Frequently asked questions
How do I determine if my OpenShift deployment uses Mint mode?
Check your OpenShift cluster's cloud-credentials configuration. Run 'oc get cloudcredential cluster -o yaml' and look for 'spec.credentialsMode: Mint'. If the field is absent or set to a different value (Passthrough, Static, Manual), Mint mode is not in use. Mint mode is the default on AWS for recent OpenShift versions.
What is the difference between Mint mode and other credential modes?
Mint mode dynamically creates temporary AWS credentials scoped to workloads; Static mode uses long-lived credentials; Passthrough mode relies on the host instance role; Manual mode allows custom credential management. Only Mint mode is affected by this vulnerability because it's the only mode that generates policies at provisioning time without proper resource-level scoping.
If my credentials are compromised, what immediate actions should I take?

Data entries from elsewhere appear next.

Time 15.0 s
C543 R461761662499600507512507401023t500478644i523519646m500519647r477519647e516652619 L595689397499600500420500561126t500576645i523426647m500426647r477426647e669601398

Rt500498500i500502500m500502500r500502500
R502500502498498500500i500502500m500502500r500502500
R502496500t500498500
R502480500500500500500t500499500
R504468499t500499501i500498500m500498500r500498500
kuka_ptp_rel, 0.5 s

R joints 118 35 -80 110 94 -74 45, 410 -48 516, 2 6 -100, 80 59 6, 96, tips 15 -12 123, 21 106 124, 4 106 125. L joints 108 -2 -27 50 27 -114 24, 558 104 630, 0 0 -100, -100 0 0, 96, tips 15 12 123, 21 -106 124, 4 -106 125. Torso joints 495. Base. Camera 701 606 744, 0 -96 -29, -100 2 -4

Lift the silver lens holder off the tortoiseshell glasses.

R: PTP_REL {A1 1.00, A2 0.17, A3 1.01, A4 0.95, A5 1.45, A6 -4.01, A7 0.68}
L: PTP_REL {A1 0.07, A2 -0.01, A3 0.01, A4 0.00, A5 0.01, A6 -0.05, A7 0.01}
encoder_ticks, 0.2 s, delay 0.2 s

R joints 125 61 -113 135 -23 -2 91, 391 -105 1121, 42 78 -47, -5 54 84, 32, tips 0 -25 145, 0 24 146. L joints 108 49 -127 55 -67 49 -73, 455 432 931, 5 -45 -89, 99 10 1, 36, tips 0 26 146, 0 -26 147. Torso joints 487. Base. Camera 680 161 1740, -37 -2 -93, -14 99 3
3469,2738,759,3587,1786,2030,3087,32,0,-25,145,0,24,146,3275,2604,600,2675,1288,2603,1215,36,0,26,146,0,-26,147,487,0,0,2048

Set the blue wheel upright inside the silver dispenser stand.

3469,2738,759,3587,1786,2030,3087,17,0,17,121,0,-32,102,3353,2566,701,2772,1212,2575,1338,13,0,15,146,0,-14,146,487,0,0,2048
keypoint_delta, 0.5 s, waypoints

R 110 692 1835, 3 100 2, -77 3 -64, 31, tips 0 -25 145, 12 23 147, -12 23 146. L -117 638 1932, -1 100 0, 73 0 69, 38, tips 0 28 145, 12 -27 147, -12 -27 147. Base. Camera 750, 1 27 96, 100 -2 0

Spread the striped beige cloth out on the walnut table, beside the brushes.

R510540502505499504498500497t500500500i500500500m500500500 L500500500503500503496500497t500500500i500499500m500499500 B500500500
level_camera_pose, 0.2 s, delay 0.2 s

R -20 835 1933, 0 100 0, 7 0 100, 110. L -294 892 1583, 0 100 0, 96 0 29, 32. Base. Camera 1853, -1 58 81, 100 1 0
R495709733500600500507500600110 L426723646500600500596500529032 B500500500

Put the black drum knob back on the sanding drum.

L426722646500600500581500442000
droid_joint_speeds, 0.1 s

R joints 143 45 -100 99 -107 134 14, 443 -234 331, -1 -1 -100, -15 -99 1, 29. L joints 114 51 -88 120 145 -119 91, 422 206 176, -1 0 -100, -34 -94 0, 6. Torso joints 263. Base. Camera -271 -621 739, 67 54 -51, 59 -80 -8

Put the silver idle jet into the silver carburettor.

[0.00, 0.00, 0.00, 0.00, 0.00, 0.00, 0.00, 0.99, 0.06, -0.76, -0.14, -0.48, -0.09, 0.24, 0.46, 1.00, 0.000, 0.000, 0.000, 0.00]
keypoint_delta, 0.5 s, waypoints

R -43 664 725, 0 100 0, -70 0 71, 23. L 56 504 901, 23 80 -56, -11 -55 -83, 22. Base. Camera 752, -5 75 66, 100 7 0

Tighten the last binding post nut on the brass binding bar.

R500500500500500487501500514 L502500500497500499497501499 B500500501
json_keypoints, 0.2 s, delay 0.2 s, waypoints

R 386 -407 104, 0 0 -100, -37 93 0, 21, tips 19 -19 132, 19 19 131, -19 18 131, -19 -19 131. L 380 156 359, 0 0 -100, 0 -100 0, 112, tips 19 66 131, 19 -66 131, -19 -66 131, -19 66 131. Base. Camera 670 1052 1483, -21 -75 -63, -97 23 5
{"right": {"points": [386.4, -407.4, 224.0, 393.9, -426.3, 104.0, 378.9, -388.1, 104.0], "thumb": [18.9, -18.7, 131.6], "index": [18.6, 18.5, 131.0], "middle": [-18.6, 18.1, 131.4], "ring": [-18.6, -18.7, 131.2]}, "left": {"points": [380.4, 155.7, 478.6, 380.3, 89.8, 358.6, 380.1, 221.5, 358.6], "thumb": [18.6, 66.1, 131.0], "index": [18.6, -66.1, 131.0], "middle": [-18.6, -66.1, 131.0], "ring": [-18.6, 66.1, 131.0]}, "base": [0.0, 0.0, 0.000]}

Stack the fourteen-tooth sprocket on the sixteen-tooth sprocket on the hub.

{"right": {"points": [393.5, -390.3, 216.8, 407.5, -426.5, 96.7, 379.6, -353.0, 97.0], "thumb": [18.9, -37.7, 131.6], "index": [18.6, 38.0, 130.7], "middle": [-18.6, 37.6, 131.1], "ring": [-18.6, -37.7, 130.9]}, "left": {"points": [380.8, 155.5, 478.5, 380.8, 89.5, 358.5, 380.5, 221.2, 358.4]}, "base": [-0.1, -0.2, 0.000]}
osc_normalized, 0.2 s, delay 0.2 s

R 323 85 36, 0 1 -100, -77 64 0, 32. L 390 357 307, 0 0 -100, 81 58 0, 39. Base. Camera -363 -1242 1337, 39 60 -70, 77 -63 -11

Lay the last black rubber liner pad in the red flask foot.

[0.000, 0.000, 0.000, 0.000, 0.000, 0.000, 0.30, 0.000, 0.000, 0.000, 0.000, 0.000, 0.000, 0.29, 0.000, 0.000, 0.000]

Immediately rotate AWS credentials used by the operator, audit CloudTrail logs for unauthorized IAM actions, revoke any suspicious IAM policies or users created during the compromise window, restore deleted resources from backups, and review service account tokens in Kubernetes for exfiltration. Consider a full AWS IAM audit and enable AWS CloudTrail alerting for all future destructive actions.
Can I mitigate this without waiting for a patch?
Yes. Manually apply more restrictive IAM policies to operator service accounts using AWS IAM policy documents that explicitly allow only cluster-owned resources (via ARN or resource tags) and deny broad destructive actions. Use AWS permissions boundaries to enforce the maximum permission scope. This requires coordination between AWS administrators and OpenShift operators but significantly reduces blast radius while awaiting official patches.
This analysis is based on the CVE description and CVSS assessment as of the publication date. Affected product versions and specific patch availability were not provided in the source data; organizations should consult official Red Hat OpenShift security advisories for definitive guidance on affected versions and patches. This document does not constitute professional security advice; conduct your own risk assessment based on your infrastructure and threat model. No exploit code or proof-of-concept details are provided in this document. Source: NVD (public-domain), retrieved 2026-07-07. Analysis generated by SEC.co (claude-haiku-4-5).